PS. — Norma no sabe lo que dice esta carta —le he contado otro cuento— y, si a ti no te importa, prefiero que no se entere. En los cincuenta y ocho años que llevamos casados le he dicho a Norma más de una mentira. Supongo que la mayoría de los hombres mienten a sus esposas, pero me parece que casi todos ellos podrían presentarse ante Dios y confesar sus mentiras sin tener que bajar la cabeza.
Bueno, ven esta noche y pimplaremos un poco.
J.
Louis se quedó en lo alto de la escalera que conducía al porche —ahora vacío, pues los confortables sillones de mimbre estaban guardados hasta otra primavera— mirando la carta con el entrecejo fruncido. ¿No decir a Ellie que el gato había muerto? No se lo había dicho. ¿Otros animales enterrados allí? ¿Supersticiones que databan de hacía más de trescientos años?
«… y entonces lo comprenderás mejor».
Resiguió aquella línea con el dedo y, por primera vez, se puso a pensar deliberadamente en lo que habían hecho la noche anterior. Los recuerdos estaban borrosos, difuminados, como las imágenes de los sueños o de los actos que se realizan bajo los efectos de un estupefaciente. Se acordaba de haber subido al montón de troncos, y de aquel leve resplandor que había en el pantano, y de que allí había por lo menos de cinco a diez grados más de temperatura, pero todo ello era como esa conversación que mantienes con el anestesista antes de que te haga dormir.

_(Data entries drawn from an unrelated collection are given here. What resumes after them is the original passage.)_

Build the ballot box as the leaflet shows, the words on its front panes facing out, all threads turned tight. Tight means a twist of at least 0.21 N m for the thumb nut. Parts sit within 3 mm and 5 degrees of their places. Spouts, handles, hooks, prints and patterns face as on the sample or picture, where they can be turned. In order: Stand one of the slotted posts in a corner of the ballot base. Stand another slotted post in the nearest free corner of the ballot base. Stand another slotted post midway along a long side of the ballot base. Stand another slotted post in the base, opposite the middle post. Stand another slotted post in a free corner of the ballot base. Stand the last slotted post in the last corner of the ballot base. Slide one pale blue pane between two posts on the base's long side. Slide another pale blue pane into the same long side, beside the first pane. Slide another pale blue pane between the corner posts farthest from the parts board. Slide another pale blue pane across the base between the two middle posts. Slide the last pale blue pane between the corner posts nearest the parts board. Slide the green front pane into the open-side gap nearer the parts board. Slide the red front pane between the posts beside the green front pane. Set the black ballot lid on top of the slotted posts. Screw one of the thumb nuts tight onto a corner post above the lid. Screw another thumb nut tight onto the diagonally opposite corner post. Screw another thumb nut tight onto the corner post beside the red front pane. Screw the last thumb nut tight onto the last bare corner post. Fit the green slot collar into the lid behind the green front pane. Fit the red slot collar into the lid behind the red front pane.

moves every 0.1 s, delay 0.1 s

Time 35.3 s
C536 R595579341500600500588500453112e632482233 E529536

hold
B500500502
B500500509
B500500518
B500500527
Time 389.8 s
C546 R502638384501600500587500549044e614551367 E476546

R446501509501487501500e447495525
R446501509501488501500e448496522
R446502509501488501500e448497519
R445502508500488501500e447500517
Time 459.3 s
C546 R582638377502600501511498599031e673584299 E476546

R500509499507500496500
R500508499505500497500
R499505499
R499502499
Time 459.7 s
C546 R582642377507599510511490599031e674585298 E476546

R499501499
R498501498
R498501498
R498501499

«… y supongo que la mayoría de los hombres mienten a su mujer…».
«A su mujer y a su hija», pensó Louis, pero parecía cosa de magia la forma en que Jud había adivinado lo ocurrido aquella mañana, tanto en el teléfono como dentro de su cabeza.
Louis dobló la carta lentamente, que estaba escrita en papel rayado como de una libreta de colegial, y volvió a meterla en el sobre. Luego, guardó el sobre en el bolsillo de atrás del pantalón y cruzó la carretera para volver a su casa.